Investment in regional cities has been given a huge boost by the interest of Business Process Offshoring operations (BPOs), attracted by the low-cost of high quality personnel in such locations. The most important of these regional office markets are Wrocław, Kraków, Poznań and the TriCity. Wrocław currently has 152,000 sqm of office space, with even more than this currently in the pipeline, including the 36,000 sqm Sky Tower due to be completed in 2010, Bema Plaza (23,000 sqm) from Ghelamco and the 26,000 sqm Grunwaldzki Center from Skanska – both scheduled for completion this year. Capgemini, Siemens and Volvo have all outsourced operations to the Lower Silesian city. In 2007, Silver Forum from IK Development (15,000 sqm of office space), Arkady Wrocławskie by LC Corp (8,000 sqm of office space), and the Legnicka Business House from AKG Accord’Next (6,000 sqm) were all delivered. Most of this new space is now leased. Rents in the city stand at around EUR 12-13, and at EUR 14-15 per sqm monthly in the newest developments. Kraków is another beneficiary of the BPO sector, with Motorola, Shell, ASC and Delphi having all opened service centres in the city. The total stock in the city has now reached the level of app. 190,000 sqm, which should increase by another 80,000 sqm by the end of 2009. The vacancy rate in the city is now around 1.5 pct, with city centre rents at EUR 13-15 in the centre and EUR 11-12 elsewhere in Kraków. Prime rents, however, are more in the region of EUR 15-17. Other regional cities outside the big four are also beginning to catch the eye of investors. One of these is Katowice, where it is possible that the amount of office space might increase by 200,000 sqm in the next 2-3 years. Out of this, 45,000 sqm will be supplied by Silesia Towers during phase II of the Silesia City Center development by TriGranit of Hungary. Echo Investment is also planning a 70,000 sqm business park, while GTC intends to develop a 40,000 sqm office complex in the city.
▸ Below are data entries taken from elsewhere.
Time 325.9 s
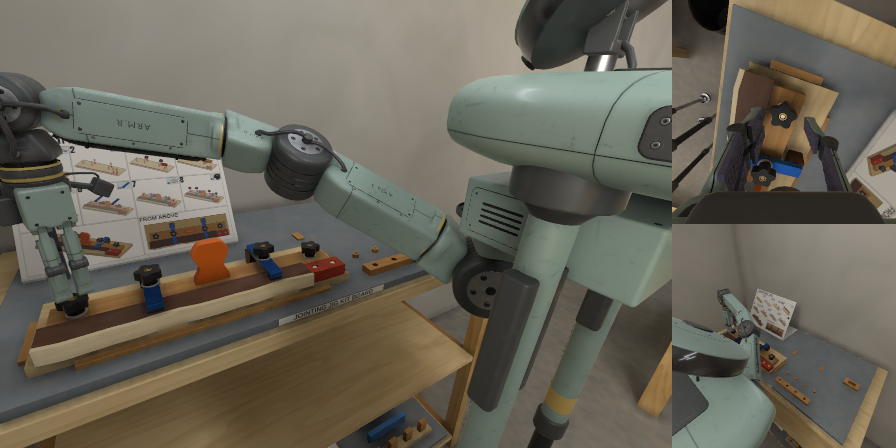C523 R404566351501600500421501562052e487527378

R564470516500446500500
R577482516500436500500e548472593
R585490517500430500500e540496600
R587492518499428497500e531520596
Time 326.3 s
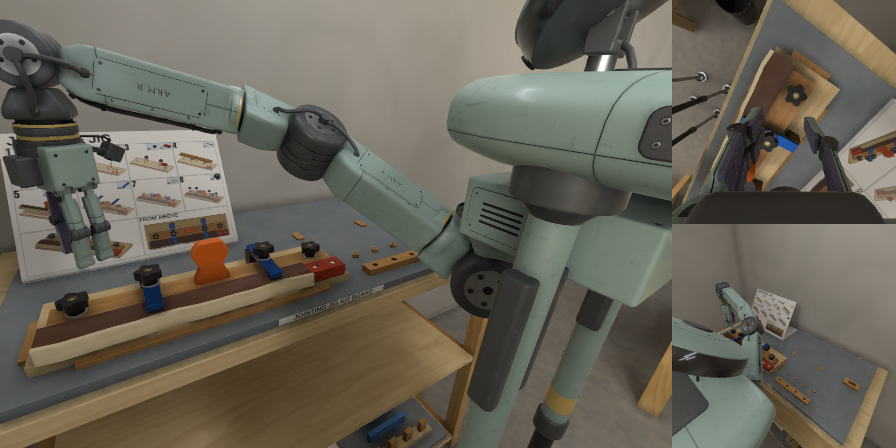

Łódź is currently lagging behind the other big cities in Poland in terms of office space, which according to Colliers International now stands at 92,000 sqm, out of which only 30 pct could be categorized as Class A. However, the agency is also estimating that by the end of 2009, 190,000 sqm of office space could have been added to this total, in such complexes as: Textorial Park (12,000 sqm) by St. Paul’s Developments Polska, the first stage of which is due to open this quarter; Cross Point from Mermaid Properties, opening in 2009 and providing another 35,000 sqm; and the 58,000 sqm Fabryka Biznesu, 10,000 sqm of which will be ready in March, with the remainder completed next year. The lack of stock has led to a chronically low vacancy rate of 0.4 pct, with rents being in the region of EUR 13-15 per sqm monthly.

Over the mountains

In the Czech Republic, Prague dominates the scene, with 2.14 mln sqm of office stock by the end of the third quarter of 2007 and a further 77,000 sqm expected to have come online by the end of the year, according to the Prague Research Forum. The office vacancy rate dropped to 5.25 pct in the third quarter, with the inner city districts of Prague 3 and 4 having the lowest vacancy rates of 1.3 pct and 1.5 pct, respectively. In the city centre, prime rents have now stabilized at around EUR 19-20 per sqm monthly and at EUR 15-17.50 in the inner city. In the suburbs, rents average at around EUR 13‑14.50per sqm monthly. Major recent completions include the E-Gate in Prague 6 (16,855 sqm) developed by Agana, Oasis Florenc in Prague 8 (14,393 sqm) by the Aviva Central European Property Fund and the Park Building 11 from AIG/Lincoln in Prague 4 (7,836 sqm), as well as the Palladium shopping and business centre by European Property Development (19,500 sqm of office space).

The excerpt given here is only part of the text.